There was no significant difference in postoperative urodynamic parameters between the urethral drag-and-bond anastomosis group and the conventional anastomosis group, and the postoperative new bladder outlet was in good shape, with clinical significance.

摘要

目的

评估该方法在腹腔镜根治性膀胱切除术联合回肠原位新膀胱重建中的可行性,本研究旨在研究回肠原位新膀胱重建中尿道拖曳和吻合的尿流参数与新膀胱颈出口形态之间的关系。

方法

2016 年 6 月至 2021 年 1 月,江西省人民医院对 36 例膀胱癌患者行腹腔镜根治性膀胱切除术联合回肠原位新膀胱重建,其中 16 例行间歇性尿道吻合术,20 例行新膀胱-尿道拖曳吻合术。
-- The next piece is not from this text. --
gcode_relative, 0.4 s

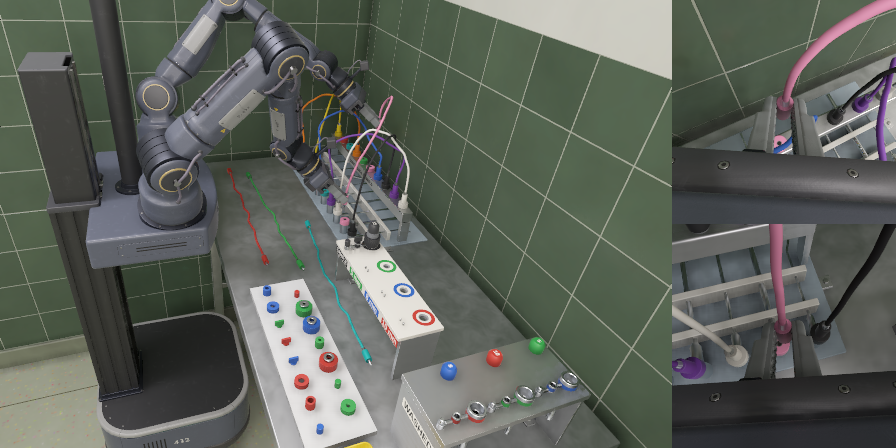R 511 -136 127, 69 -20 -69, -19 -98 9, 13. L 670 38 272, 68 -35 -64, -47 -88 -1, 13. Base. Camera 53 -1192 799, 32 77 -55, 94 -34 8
术后定期随访,监测新膀胱最大膀胱容量、残余尿量、最大尿流率和新膀胱颈出口形态。

结果

术后 3 个月和 12 个月,尿道拖曳吻合组(A 组)和常规吻合组(B 组)在最大膀胱容量(3 个月:488.35±51.56ml 比 481.06±40.61ml,t=-0.462,P=0.647;12 个月:496.35±51.09ml 比 476.56±56.33ml,t=-1.103,P=0.278)、残余尿量(3 个月:44.15±24.12ml 比 38.69±21.82ml,t=-0.704,P=0.486;12 个月:49.65±26.95ml 比 36.75±21.96ml,t=-1.546,P=0.131)和最大尿流率(3 个月:12.36±2.63ml/s 比 13.60±2.82ml/s,t=1.361,P=0.182;12 个月:12.18±3.14ml/s 比 11.13±3.01ml/s,t=-1.004,P=0.322)方面差异均无统计学意义(P>0.05)。A 组患者新膀胱出口形态无变形,连续性良好,相关并发症较少。

结论

尿道拖曳吻合组与常规吻合组术后尿动力学参数无显著差异,术后新膀胱出口形态良好,具有临床意义。